The Verge reported that the RNC’s lawsuit was filed in California’s Eastern District Court, and that the RNC accuses Google of “throttling its email messages because of the RNC’s political affiliation and views.”

According to The Verge, to address the RNC’s concerns, Google rolled out a pilot program in September that was supposed to help prevent political emails from getting marked as spam. However, according to The Verge’s Makena Kelly, Republicans haven’t been taking advantage of the program which would have required it to follow security requirements and best practices standards when sending out emails in bulk.

As noted by the lawsuit, the RNC claims Google has continued to send RNC emails “en masse” to users’ spam folders during “pivotal points” for gaining supporters and fundraising for the upcoming midterm elections.
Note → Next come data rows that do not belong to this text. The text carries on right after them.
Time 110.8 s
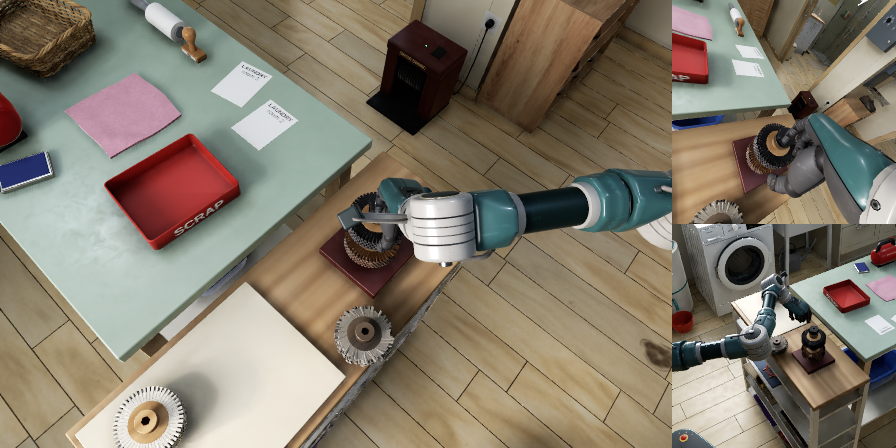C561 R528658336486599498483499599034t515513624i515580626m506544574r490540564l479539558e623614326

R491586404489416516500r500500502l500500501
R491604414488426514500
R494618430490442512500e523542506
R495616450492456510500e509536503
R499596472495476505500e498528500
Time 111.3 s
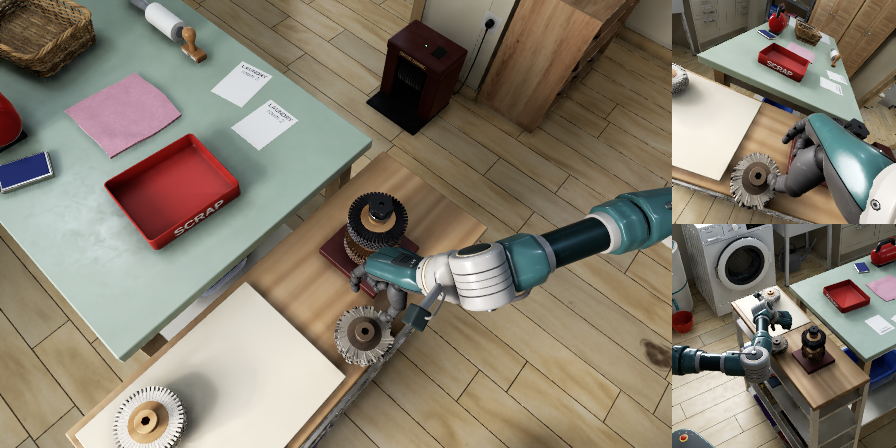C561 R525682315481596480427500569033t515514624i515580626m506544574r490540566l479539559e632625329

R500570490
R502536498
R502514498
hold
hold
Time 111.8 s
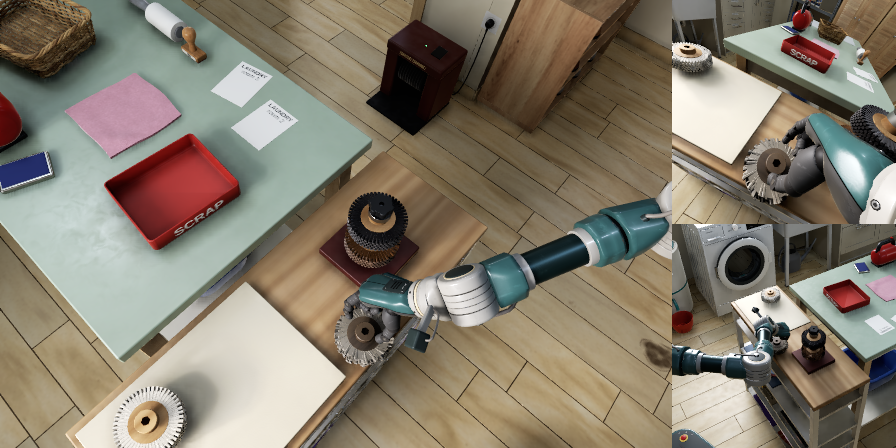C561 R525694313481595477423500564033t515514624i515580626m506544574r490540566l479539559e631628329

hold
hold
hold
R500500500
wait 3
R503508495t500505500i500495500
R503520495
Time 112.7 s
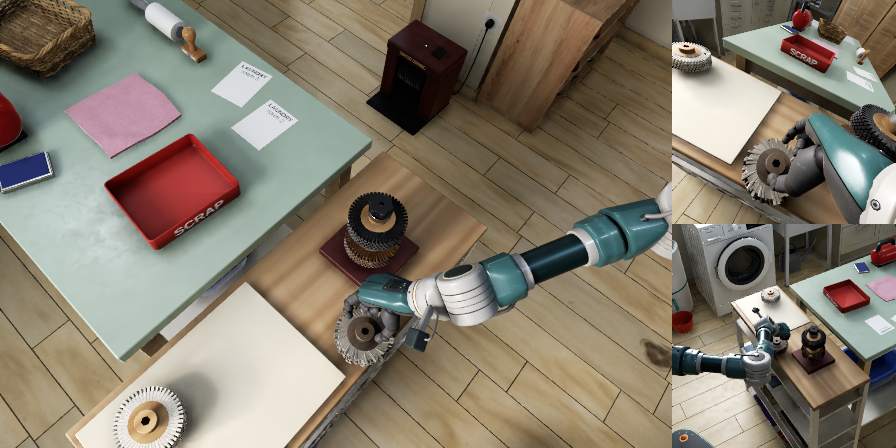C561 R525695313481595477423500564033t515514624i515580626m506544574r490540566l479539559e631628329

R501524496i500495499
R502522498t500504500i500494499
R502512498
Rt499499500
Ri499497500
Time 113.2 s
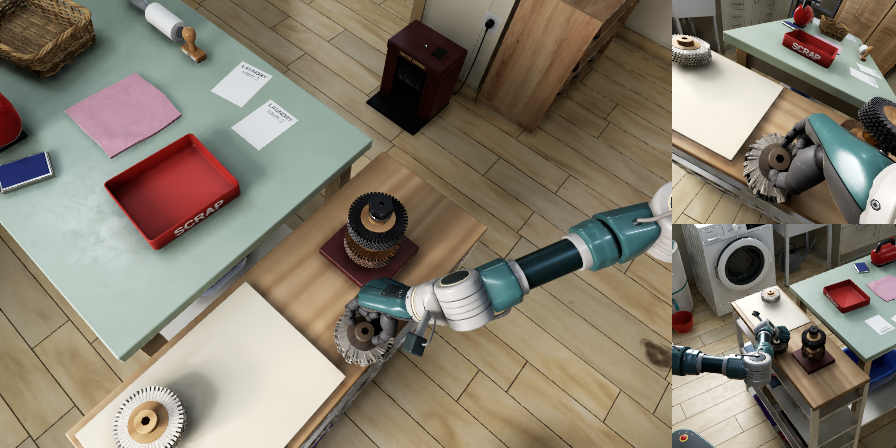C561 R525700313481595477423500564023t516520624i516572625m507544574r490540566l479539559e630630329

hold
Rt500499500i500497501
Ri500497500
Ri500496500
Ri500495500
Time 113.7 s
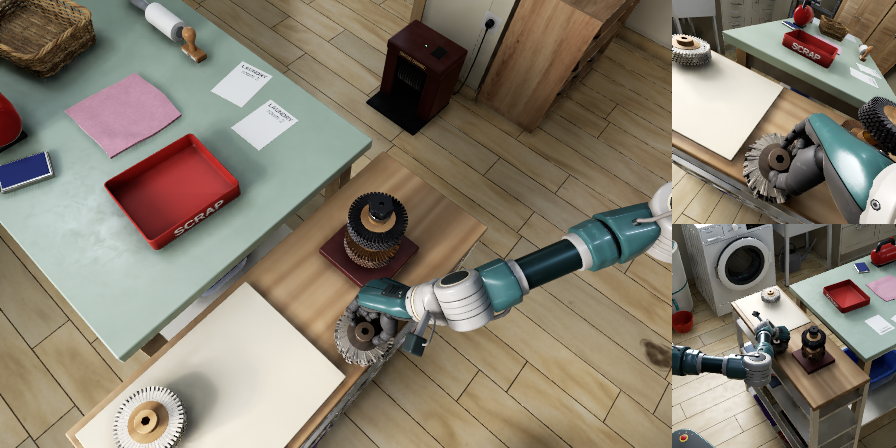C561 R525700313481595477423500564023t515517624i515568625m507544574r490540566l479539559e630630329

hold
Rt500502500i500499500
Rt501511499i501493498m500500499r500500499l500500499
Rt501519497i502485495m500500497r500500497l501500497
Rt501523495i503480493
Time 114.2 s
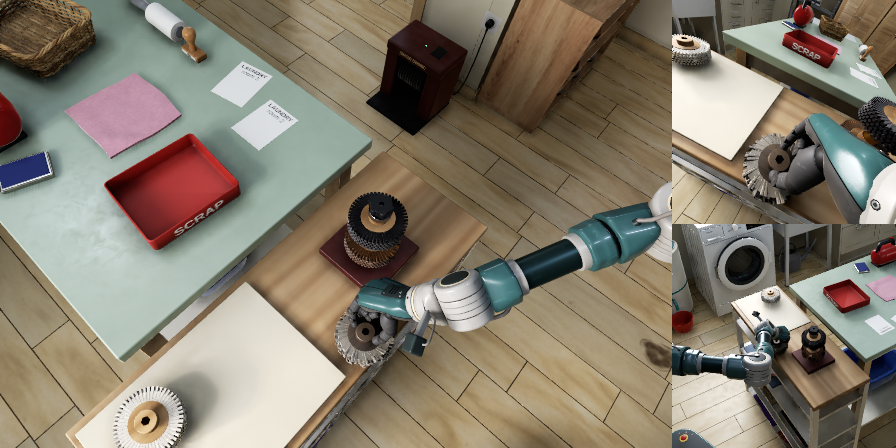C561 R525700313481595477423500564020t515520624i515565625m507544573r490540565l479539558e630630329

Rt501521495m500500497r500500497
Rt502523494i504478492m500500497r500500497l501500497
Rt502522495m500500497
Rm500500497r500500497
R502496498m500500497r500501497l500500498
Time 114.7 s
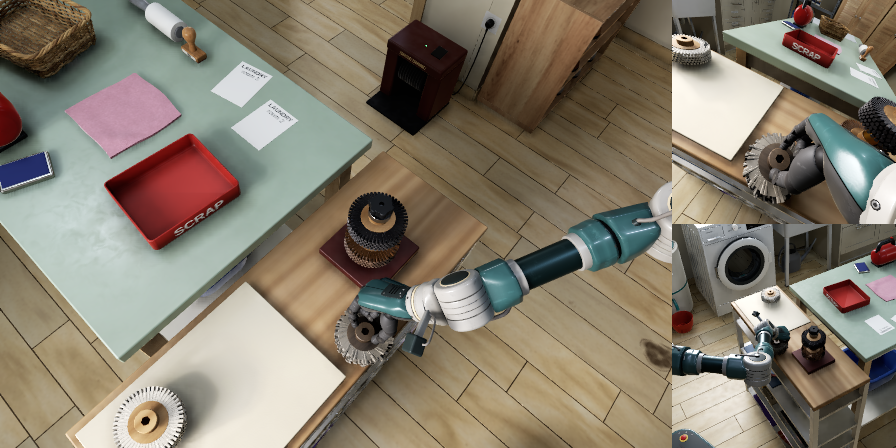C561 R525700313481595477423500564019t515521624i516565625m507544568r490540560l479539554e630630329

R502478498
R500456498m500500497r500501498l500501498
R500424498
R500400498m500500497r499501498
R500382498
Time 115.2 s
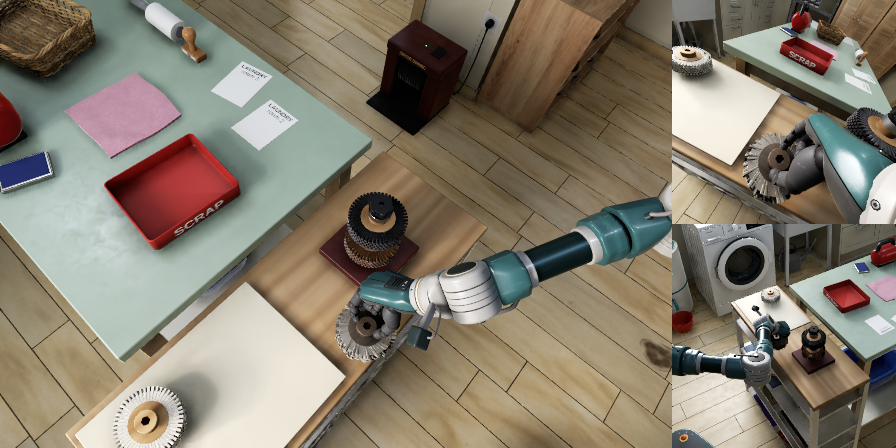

It goes on to state that Google’s alleged filtering occurs “at approximately the same time at the end of each month,” and that the end of October is one of the most crucial fundraising periods for Republicans, who have been struggling to meet their fundraising goals in the months leading up to the midterm elections, The Verge reported.

In my opinion, it sounds like the RNC could have avoided having its political emails sent to people’s spam folders simply by choosing to join Google’s program. If they had done that, this entire problem could potentially have been avoided. That said, if you are a person who wants to donate to Republican candidates – you might find those emails in your spam folder.